A., Inc., oil platform in the Gulf of Mexico. He was employed as a roustabout on an eight-man
crew which included respondents John Lyons, Danny Pippen, and Brandon Johnson. Lyons, the
crane operator, and Pippen, the driller, had supervisory authority. On several occasions, Oncale
was forcibly subjected to sex-related, humiliating actions against him by Lyons, Pippen and
Johnson in the presence of the rest of the crew. Pippen and Lyons also physically assaulted
Oncale in a sexual manner, and Lyons threatened him with rape.
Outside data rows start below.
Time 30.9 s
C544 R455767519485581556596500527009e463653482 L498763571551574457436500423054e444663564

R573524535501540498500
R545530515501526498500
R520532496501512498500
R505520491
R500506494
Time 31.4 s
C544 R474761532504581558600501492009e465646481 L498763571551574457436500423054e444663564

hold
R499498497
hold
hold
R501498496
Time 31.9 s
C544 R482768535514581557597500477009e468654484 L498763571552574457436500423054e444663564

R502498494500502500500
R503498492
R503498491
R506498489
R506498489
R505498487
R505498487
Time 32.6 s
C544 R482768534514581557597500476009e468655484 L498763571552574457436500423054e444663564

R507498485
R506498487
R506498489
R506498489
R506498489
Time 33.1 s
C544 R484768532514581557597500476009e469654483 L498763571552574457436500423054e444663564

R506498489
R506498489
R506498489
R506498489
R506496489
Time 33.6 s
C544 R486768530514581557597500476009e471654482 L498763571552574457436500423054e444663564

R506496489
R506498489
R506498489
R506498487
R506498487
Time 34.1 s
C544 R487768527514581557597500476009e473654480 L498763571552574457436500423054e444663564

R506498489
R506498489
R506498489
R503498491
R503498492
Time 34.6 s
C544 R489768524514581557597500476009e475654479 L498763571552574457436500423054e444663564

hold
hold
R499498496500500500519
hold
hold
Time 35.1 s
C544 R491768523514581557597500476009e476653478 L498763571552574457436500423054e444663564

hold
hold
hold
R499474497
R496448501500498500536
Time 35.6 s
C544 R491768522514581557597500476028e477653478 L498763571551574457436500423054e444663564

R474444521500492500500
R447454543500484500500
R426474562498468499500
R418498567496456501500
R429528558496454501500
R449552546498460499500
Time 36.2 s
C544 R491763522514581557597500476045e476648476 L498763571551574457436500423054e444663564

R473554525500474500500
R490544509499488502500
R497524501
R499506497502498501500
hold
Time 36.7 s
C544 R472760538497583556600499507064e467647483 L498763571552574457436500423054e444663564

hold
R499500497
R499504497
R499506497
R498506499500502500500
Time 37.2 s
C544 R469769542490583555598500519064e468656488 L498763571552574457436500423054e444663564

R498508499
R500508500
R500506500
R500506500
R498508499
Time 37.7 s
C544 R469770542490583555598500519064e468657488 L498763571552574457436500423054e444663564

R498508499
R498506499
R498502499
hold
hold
Oncale's complaints to supervisory personnel produced no remedial action; in fact, the
company's Safety Compliance Clerk, Valent Hohen, told Oncale that Lyons and Pippen "picked
[on] him all the time too," and called him a name suggesting homosexuality. Oncale eventually
quit asking that his pink slip reflect that he "voluntarily left due to sexual harassment and verbal
abuse."
Oncale filed a complaint against Sundowner in the United States District Court for the Eastern
District of Louisiana, alleging that he was discriminated against in his employment because of
his sex. The Court decided for Oncale.
Beth Ann Faragher, Petitioner V. City Of Boca Raton
Between 1985 and 1990 Beth Ann Faragher worked part time and during the summers as an
ocean lifeguard for the Marine Safety Section of the Parks and Recreation Department of the City
of Boca Raton, Florida. During this period, Faragher's immediate supervisors created a
"sexually hostile atmosphere" at the beach by repeatedly subjecting Faragher and other female
lifeguards to "uninvited and offensive touching," by making lewd remarks, and by speaking of
women in offensive terms. The complaint contained specific allegations that Terry once said that
he would never promote a woman to the rank of lieutenant, and that Silverman had said to
Faragher, "Date me or clean the toilets for a year." Asserting that Terry and Silverman were
agents of the City, and that their conduct amounted to discrimination in the "terms, conditions,
and privileges" of her employment, Faragher sought a judgment against the City for nominal
damages, costs, and attorney's fees. The Court decided in favor of Faragher.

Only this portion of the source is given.